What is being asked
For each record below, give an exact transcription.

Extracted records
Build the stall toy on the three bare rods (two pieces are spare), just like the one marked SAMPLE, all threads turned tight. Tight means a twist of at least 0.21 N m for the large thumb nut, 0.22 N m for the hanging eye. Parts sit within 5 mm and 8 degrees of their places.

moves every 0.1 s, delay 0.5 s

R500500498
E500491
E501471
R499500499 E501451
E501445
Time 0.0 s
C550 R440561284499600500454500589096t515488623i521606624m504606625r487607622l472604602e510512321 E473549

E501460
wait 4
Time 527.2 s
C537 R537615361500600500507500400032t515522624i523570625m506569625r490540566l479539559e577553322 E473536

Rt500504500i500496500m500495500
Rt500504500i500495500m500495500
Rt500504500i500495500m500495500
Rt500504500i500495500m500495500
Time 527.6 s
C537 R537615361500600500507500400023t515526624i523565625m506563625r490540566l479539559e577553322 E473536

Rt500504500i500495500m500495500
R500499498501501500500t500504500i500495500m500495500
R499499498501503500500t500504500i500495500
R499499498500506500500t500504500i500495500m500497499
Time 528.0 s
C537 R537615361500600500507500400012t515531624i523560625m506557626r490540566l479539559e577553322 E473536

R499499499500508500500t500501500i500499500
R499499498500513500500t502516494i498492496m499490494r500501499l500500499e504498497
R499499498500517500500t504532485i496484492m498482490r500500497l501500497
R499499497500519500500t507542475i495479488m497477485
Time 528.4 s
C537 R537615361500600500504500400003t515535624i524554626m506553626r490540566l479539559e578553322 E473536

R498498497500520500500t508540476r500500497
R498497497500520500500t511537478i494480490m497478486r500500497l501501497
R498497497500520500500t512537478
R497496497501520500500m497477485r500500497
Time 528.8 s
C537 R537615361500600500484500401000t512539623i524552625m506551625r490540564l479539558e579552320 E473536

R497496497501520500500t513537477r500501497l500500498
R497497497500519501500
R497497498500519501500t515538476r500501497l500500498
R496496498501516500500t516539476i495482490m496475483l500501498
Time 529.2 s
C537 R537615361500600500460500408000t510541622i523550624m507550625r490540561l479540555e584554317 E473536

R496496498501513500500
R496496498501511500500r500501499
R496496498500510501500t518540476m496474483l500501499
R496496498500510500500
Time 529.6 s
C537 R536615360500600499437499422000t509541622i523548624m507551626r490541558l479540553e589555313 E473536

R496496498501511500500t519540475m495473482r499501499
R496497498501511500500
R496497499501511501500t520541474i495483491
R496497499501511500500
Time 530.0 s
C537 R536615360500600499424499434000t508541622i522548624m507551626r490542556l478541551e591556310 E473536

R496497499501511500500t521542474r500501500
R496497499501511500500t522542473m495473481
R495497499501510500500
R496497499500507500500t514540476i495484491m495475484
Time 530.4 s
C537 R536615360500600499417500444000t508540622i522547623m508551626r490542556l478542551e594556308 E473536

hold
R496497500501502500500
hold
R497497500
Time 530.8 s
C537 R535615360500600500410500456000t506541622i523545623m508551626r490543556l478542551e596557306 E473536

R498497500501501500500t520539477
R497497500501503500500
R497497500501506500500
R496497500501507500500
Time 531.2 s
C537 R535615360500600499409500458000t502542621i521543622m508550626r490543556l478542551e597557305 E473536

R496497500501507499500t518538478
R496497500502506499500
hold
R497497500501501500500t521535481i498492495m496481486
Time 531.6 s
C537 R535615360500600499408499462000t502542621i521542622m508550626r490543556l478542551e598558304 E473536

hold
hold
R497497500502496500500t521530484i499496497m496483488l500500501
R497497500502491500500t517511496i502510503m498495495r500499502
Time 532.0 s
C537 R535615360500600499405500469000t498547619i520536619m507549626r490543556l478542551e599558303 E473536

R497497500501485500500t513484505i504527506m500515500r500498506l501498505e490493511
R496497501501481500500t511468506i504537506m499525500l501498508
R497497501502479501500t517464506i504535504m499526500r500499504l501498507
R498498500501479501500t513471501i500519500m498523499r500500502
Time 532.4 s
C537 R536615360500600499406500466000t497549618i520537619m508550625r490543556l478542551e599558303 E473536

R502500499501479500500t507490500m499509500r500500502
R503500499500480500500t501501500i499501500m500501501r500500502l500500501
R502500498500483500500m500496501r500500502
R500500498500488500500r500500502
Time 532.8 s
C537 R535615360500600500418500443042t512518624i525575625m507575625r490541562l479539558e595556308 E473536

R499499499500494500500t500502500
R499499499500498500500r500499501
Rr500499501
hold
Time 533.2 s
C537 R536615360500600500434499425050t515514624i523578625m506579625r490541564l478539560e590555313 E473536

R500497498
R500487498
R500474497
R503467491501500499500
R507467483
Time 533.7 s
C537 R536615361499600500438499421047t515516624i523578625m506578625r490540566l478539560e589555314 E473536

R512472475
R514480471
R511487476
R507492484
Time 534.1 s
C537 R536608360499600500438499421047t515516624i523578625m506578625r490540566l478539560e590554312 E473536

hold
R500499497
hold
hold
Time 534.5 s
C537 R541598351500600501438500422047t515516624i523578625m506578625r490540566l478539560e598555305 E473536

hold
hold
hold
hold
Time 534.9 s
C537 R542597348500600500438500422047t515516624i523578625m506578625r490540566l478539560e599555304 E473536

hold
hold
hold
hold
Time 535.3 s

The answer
Build the stall toy on the three bare rods (two pieces are spare), just like the one marked SAMPLE, all threads turned tight. Tight means a twist of at least 0.21 N m for the large thumb nut, 0.22 N m for the hanging eye. Parts sit within 5 mm and 8 degrees of their places.

moves every 0.1 s, delay 0.5 s

R500500498
E500491
E501471
R499500499 E501451
E501445
Time 0.0 s
C550 R440561284499600500454500589096t515488623i521606624m504606625r487607622l472604602e510512321 E473549

E501460
wait 4
Time 527.2 s
C537 R537615361500600500507500400032t515522624i523570625m506569625r490540566l479539559e577553322 E473536

Rt500504500i500496500m500495500
Rt500504500i500495500m500495500
Rt500504500i500495500m500495500
Rt500504500i500495500m500495500
Time 527.6 s
C537 R537615361500600500507500400023t515526624i523565625m506563625r490540566l479539559e577553322 E473536

Rt500504500i500495500m500495500
R500499498501501500500t500504500i500495500m500495500
R499499498501503500500t500504500i500495500
R499499498500506500500t500504500i500495500m500497499
Time 528.0 s
C537 R537615361500600500507500400012t515531624i523560625m506557626r490540566l479539559e577553322 E473536

R499499499500508500500t500501500i500499500
R499499498500513500500t502516494i498492496m499490494r500501499l500500499e504498497
R499499498500517500500t504532485i496484492m498482490r500500497l501500497
R499499497500519500500t507542475i495479488m497477485
Time 528.4 s
C537 R537615361500600500504500400003t515535624i524554626m506553626r490540566l479539559e578553322 E473536

R498498497500520500500t508540476r500500497
R498497497500520500500t511537478i494480490m497478486r500500497l501501497
R498497497500520500500t512537478
R497496497501520500500m497477485r500500497
Time 528.8 s
C537 R537615361500600500484500401000t512539623i524552625m506551625r490540564l479539558e579552320 E473536

R497496497501520500500t513537477r500501497l500500498
R497497497500519501500
R497497498500519501500t515538476r500501497l500500498
R496496498501516500500t516539476i495482490m496475483l500501498
Time 529.2 s
C537 R537615361500600500460500408000t510541622i523550624m507550625r490540561l479540555e584554317 E473536

R496496498501513500500
R496496498501511500500r500501499
R496496498500510501500t518540476m496474483l500501499
R496496498500510500500
Time 529.6 s
C537 R536615360500600499437499422000t509541622i523548624m507551626r490541558l479540553e589555313 E473536

R496496498501511500500t519540475m495473482r499501499
R496497498501511500500
R496497499501511501500t520541474i495483491
R496497499501511500500
Time 530.0 s
C537 R536615360500600499424499434000t508541622i522548624m507551626r490542556l478541551e591556310 E473536

R496497499501511500500t521542474r500501500
R496497499501511500500t522542473m495473481
R495497499501510500500
R496497499500507500500t514540476i495484491m495475484
Time 530.4 s
C537 R536615360500600499417500444000t508540622i522547623m508551626r490542556l478542551e594556308 E473536

hold
R496497500501502500500
hold
R497497500
Time 530.8 s
C537 R535615360500600500410500456000t506541622i523545623m508551626r490543556l478542551e596557306 E473536

R498497500501501500500t520539477
R497497500501503500500
R497497500501506500500
R496497500501507500500
Time 531.2 s
C537 R535615360500600499409500458000t502542621i521543622m508550626r490543556l478542551e597557305 E473536

R496497500501507499500t518538478
R496497500502506499500
hold
R497497500501501500500t521535481i498492495m496481486
Time 531.6 s
C537 R535615360500600499408499462000t502542621i521542622m508550626r490543556l478542551e598558304 E473536

hold
hold
R497497500502496500500t521530484i499496497m496483488l500500501
R497497500502491500500t517511496i502510503m498495495r500499502
Time 532.0 s
C537 R535615360500600499405500469000t498547619i520536619m507549626r490543556l478542551e599558303 E473536

R497497500501485500500t513484505i504527506m500515500r500498506l501498505e490493511
R496497501501481500500t511468506i504537506m499525500l501498508
R497497501502479501500t517464506i504535504m499526500r500499504l501498507
R498498500501479501500t513471501i500519500m498523499r500500502
Time 532.4 s
C537 R536615360500600499406500466000t497549618i520537619m508550625r490543556l478542551e599558303 E473536

R502500499501479500500t507490500m499509500r500500502
R503500499500480500500t501501500i499501500m500501501r500500502l500500501
R502500498500483500500m500496501r500500502
R500500498500488500500r500500502
Time 532.8 s
C537 R535615360500600500418500443042t512518624i525575625m507575625r490541562l479539558e595556308 E473536

R499499499500494500500t500502500
R499499499500498500500r500499501
Rr500499501
hold
Time 533.2 s
C537 R536615360500600500434499425050t515514624i523578625m506579625r490541564l478539560e590555313 E473536

R500497498
R500487498
R500474497
R503467491501500499500
R507467483
Time 533.7 s
C537 R536615361499600500438499421047t515516624i523578625m506578625r490540566l478539560e589555314 E473536

R512472475
R514480471
R511487476
R507492484
Time 534.1 s
C537 R536608360499600500438499421047t515516624i523578625m506578625r490540566l478539560e590554312 E473536

hold
R500499497
hold
hold
Time 534.5 s
C537 R541598351500600501438500422047t515516624i523578625m506578625r490540566l478539560e598555305 E473536

hold
hold
hold
hold
Time 534.9 s
C537 R542597348500600500438500422047t515516624i523578625m506578625r490540566l478539560e599555304 E473536

hold
hold
hold
hold
Time 535.3 s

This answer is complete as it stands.